NVIDIA researchers and engineers are employing a combination of structured weight pruning and knowledge distillation to compress large language models (LLMs) into smaller, more efficient variants. This method aims to reduce the resource intensity of deploying LLMs while maintaining strong performance. The techniques are implemented using the NVIDIA TensorRT Model Optimizer. Key aspects of this approach include:

Model Pruning: Removing unimportant parameters (weights, neurons, layers) to create a more compact model with faster inference speeds and lower computational costs.
Knowledge Distillation: Transferring knowledge from a larger 'teacher' model to a smaller 'student' model, allowing the creation of compact models that retain the high performance of the larger model.

Model Pruning Techniques

Depth Pruning: Removes entire layers from the neural network, reducing its depth and complexity.
Width Pruning: Eliminates internal structures like individual neurons, attention heads, or embedding channels, slimming down the model’s width.
Magnitude pruning: Sets weights with small absolute values close to zero.
Activation-based pruning: Uses a calibration dataset to estimate the importance of different parts of the model based on their activations.
Structural pruning: Removes entire structures, like layers or attention heads.

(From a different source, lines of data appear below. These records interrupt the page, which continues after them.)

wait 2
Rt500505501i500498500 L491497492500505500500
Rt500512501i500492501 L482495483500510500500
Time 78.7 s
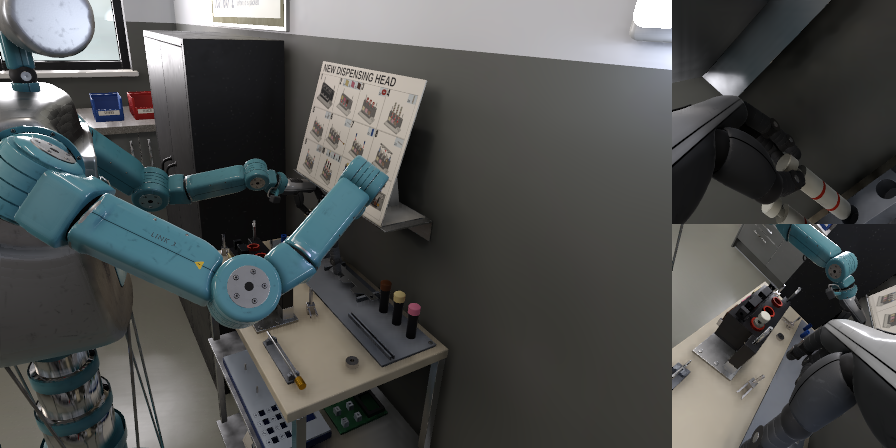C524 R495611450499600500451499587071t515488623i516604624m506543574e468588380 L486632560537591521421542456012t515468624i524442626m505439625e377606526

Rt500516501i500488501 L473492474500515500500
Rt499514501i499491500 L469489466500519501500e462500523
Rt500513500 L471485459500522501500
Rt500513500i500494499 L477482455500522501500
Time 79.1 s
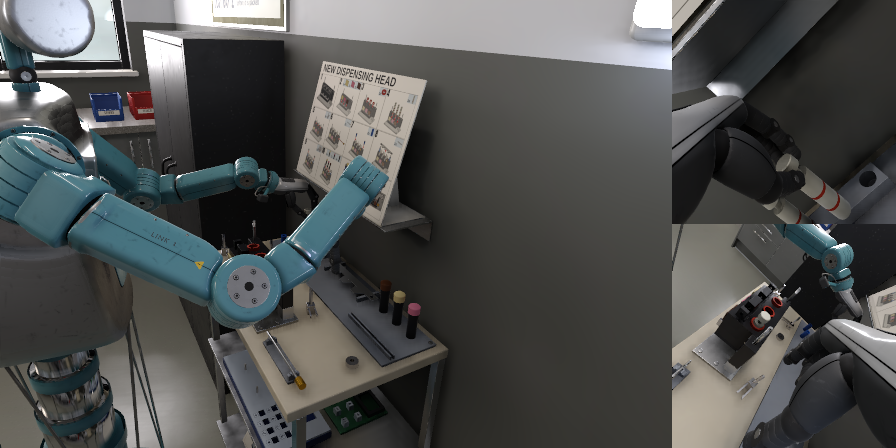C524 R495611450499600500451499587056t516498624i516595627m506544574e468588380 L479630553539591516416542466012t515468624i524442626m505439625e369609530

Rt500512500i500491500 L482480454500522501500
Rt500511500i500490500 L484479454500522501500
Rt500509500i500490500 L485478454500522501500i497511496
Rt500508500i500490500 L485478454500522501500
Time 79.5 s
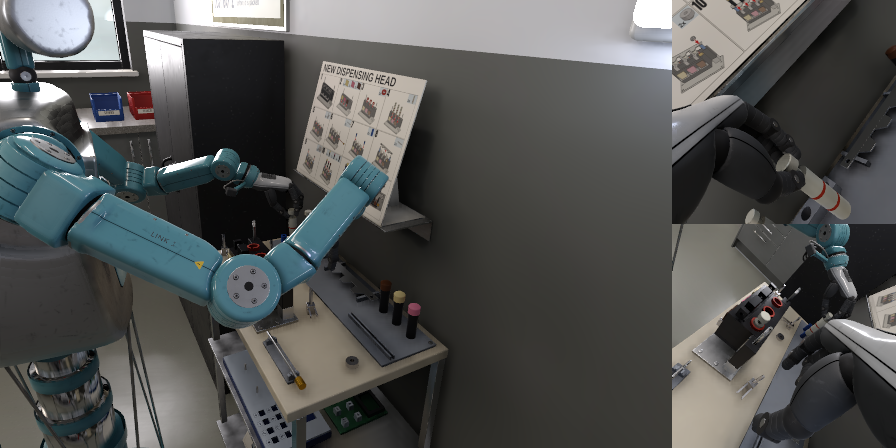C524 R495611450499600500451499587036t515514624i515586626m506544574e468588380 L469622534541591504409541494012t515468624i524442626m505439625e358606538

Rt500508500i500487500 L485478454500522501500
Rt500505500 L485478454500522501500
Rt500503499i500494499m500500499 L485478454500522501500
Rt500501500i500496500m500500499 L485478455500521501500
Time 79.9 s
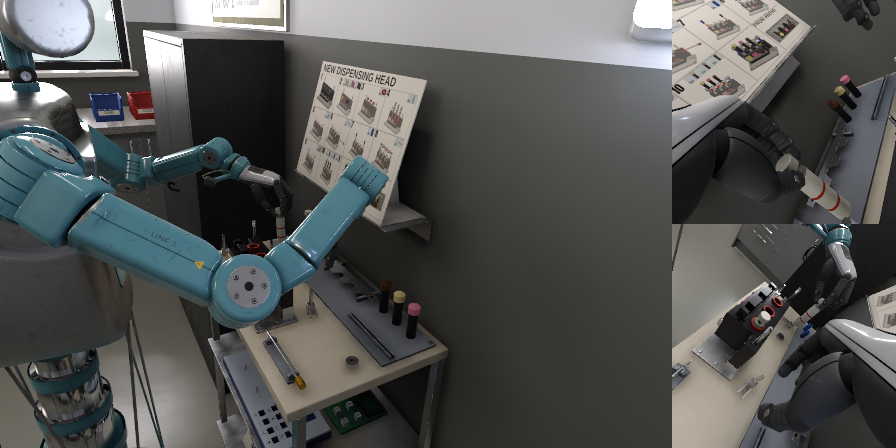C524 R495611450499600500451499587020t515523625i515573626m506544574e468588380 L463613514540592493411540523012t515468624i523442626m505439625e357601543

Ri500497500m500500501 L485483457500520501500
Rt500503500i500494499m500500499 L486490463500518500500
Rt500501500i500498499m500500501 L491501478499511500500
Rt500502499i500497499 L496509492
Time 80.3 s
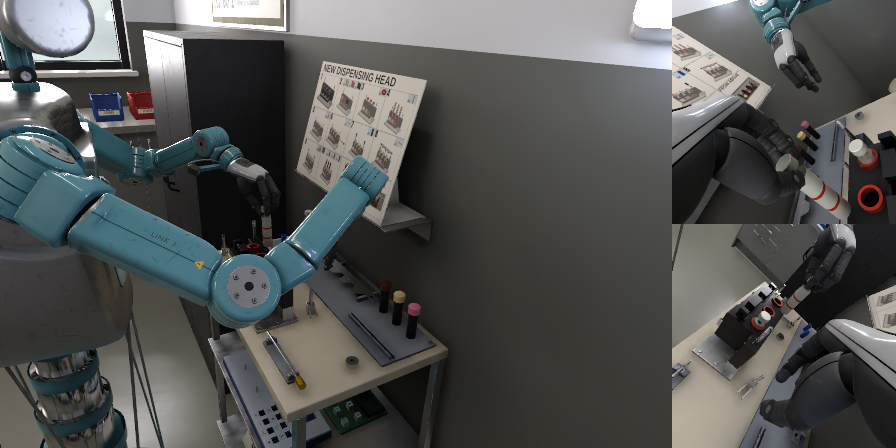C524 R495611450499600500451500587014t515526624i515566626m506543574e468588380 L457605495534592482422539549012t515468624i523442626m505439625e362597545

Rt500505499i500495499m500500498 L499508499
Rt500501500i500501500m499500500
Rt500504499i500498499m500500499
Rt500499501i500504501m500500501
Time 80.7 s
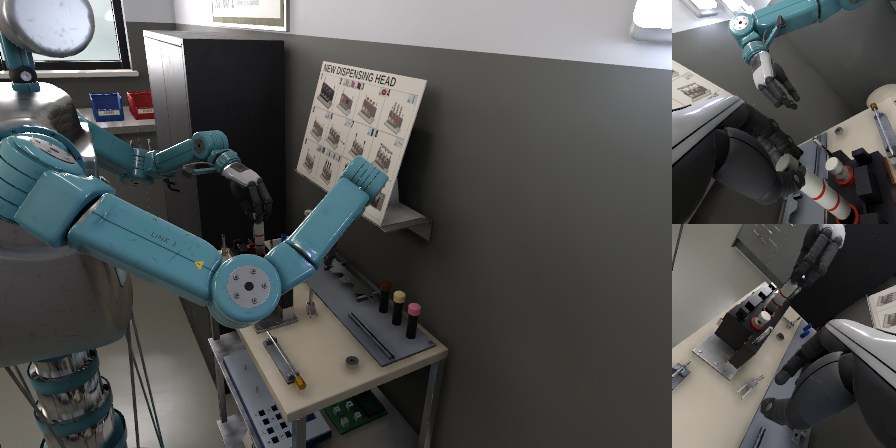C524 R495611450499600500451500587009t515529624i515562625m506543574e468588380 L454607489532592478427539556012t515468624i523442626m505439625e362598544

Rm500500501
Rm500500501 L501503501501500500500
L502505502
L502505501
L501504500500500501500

Knowledge Distillation Styles

Response-based: Training the student model to match the teacher's soft output probabilities, conveying inter-class similarities.
Feature-based: Transferring a teacher’s intermediate representations (hidden activations or feature maps) to guide a student toward learning similar internal structure.

Experimental results using the Model Optimizer show that a Qwen3 Depth Pruned 6B model is 30% faster than the Qwen3 4B model and performs better on the MMLU benchmark. The depth pruning was applied to reduce the model from 36 to 24 layers, resulting in a 6B model, using one NVIDIA H100 80 GB HBM3.